A nurse said it was typical for space heaters to operate under desks and for blankets to be draped over the staff’s shoulders at night. The cold temperatures violate state building codes, which require a minimum temperature of 68 degrees.

The report also said that the official jail account about the medical response to Pantera being found unresponsive is contradicted by a report from Rural Metro Medical Services, the private ambulance company that came to the jail that morning. However, the details of the contradiction are blacked out.

“In the case of Pantera, without any doubt, that was a subject that belonged in a mental health institution,” the sheriff said.

The sheriff said that a female inmate was placed in a mental facility last week after three months in jail.

“It probably cost me $25,000 (in overtime) to watch an inmate who should be in a mental institution,” Voutour said. “It’s easy to say, ‘Why wasn’t (Pantera) placed?’ It’s harder to do.”

Jones’ death

Jones, who had a long history of heart disease, was a parole violator.

The 51-year-old man died of “acute untreated pulmonary edema, secondary to congestive heart failure,” the state report said.

He told jail staffers on his admission Nov. 29, 2012, that he had heart disease, emphysema and gout, and was addicted to crack cocaine.

Jones, too, was put in the Special Housing Unit so he could be watched more closely.

On Dec. 27 and 28, Jones complained of shortness of breath. What the medical staff did for him is blacked out in the report, Jones was found unresponsive in his cell shortly before noon Dec. 29, with a bloody liquid coming out of his mouth and nose.

The report also said Jones during his month in jail filled out numerous sick call slips but received no response.
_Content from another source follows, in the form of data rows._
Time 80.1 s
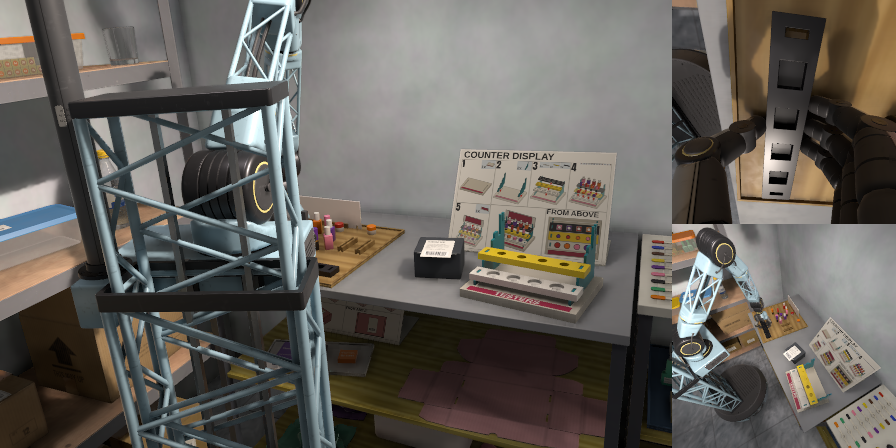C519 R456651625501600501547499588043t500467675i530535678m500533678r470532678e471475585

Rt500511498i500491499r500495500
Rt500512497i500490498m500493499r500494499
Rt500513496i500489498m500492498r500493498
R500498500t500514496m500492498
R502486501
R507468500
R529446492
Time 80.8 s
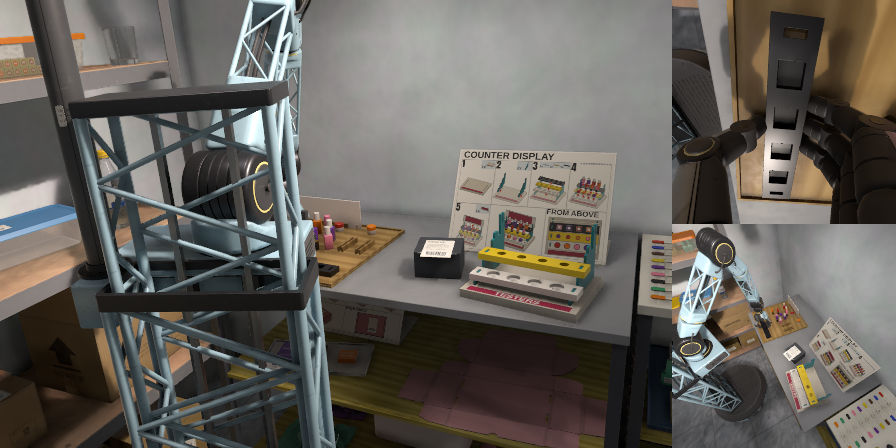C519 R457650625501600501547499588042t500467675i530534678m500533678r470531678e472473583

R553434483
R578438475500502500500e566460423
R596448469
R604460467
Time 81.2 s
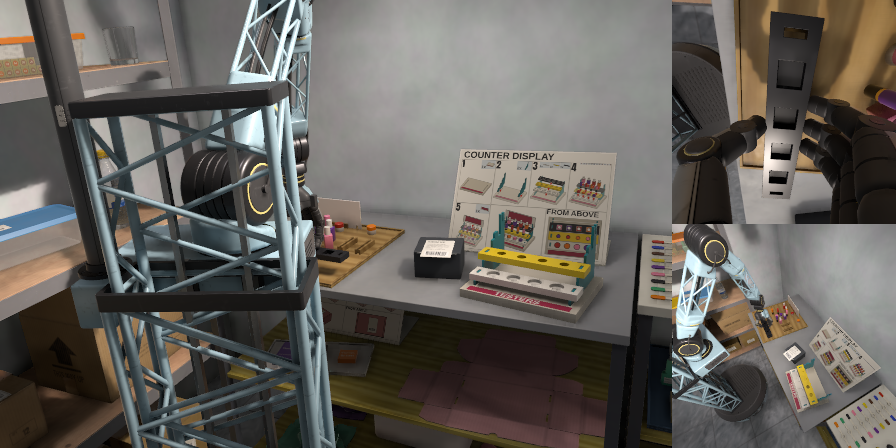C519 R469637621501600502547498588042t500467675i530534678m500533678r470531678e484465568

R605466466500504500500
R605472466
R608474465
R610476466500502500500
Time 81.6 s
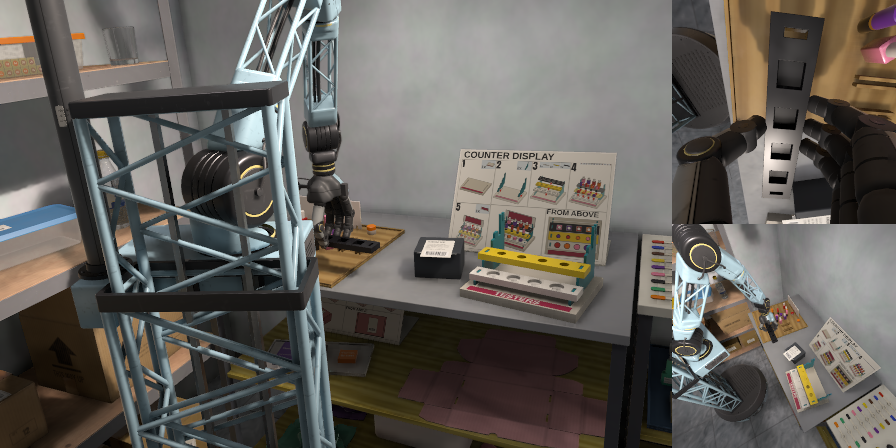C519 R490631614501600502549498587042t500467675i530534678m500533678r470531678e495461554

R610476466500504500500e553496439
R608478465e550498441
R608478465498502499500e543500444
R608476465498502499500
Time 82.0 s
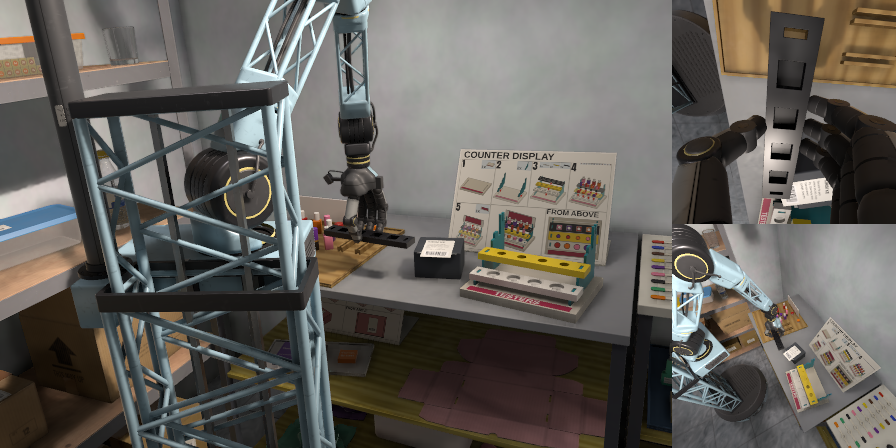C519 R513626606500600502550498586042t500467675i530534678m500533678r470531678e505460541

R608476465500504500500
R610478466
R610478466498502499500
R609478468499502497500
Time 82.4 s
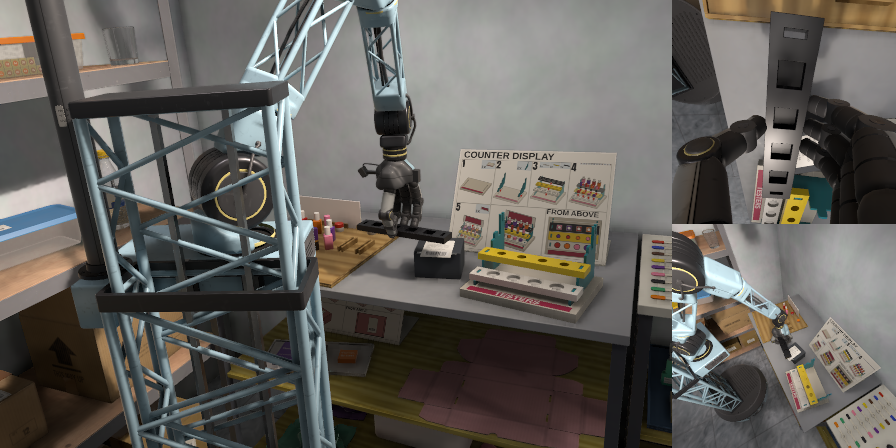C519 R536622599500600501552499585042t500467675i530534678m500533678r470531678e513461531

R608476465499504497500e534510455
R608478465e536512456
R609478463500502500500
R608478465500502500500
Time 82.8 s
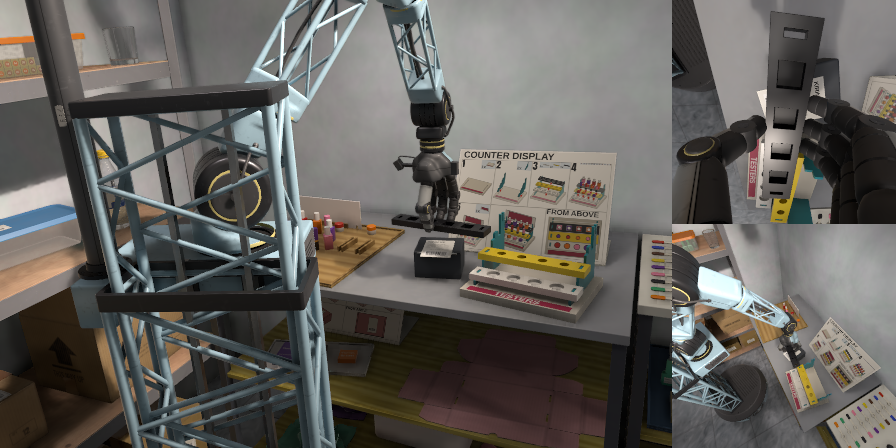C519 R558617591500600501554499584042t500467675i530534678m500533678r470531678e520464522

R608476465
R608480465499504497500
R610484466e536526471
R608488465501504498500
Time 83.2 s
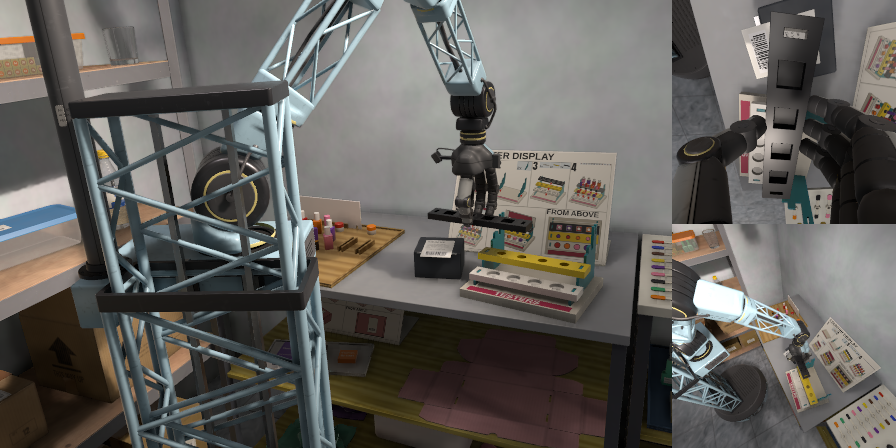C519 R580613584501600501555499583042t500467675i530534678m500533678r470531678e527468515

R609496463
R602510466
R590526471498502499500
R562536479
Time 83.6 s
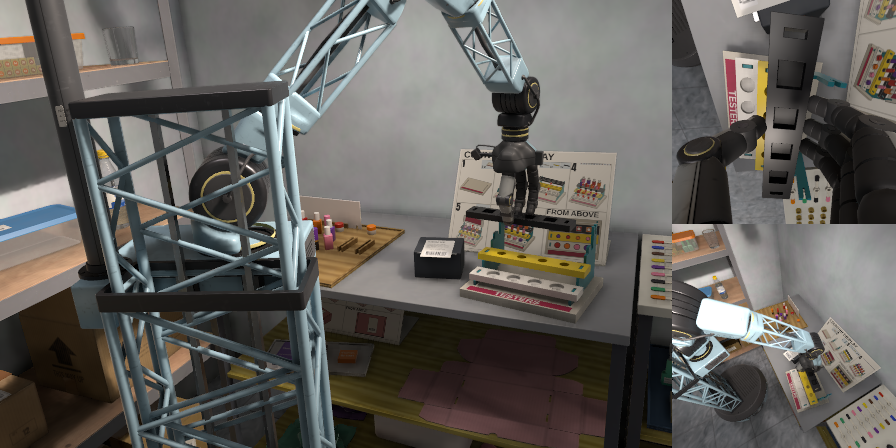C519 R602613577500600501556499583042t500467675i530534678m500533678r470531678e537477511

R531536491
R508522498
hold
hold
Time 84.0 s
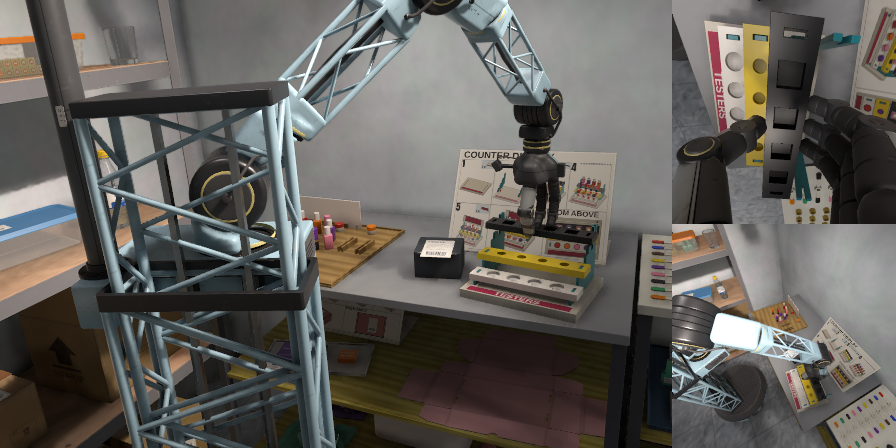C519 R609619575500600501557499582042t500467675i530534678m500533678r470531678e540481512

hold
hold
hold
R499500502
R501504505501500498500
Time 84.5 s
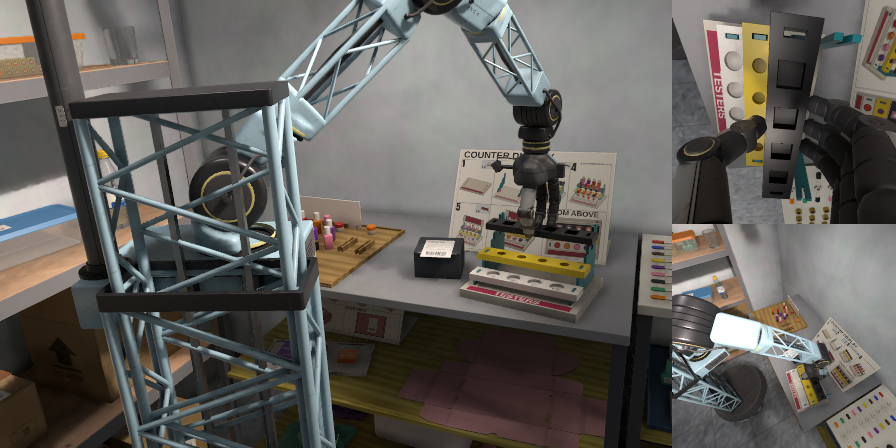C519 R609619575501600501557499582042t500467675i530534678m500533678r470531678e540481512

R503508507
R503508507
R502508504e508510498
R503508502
The state report cites “documentation of refusal of essential cardiac medications.” The documentation appears blacked out.


While Voutour responded to News questions about the state report and its recommendations, other county officials said little.

“It hasn’t been brought to my attention,” County Manager Jeffrey M. Glatz said.

County Legislature Chairman William L. Ross, C-Wheatfield, said he presumed the County Attorney’s Office was handling the reports.

Will the county end its contract with Armor?

“I know there’s a problem, and I know there’s not too many in the business Armor’s in,” Ross said.

James A. Vandette, the attorney for Pantera’s widow, said the state report “validates the claims we’re making” against the against the county.

“Our claim is not only limited to the treatment the decedent received, but to the overall operation of the jail,” Vandette said.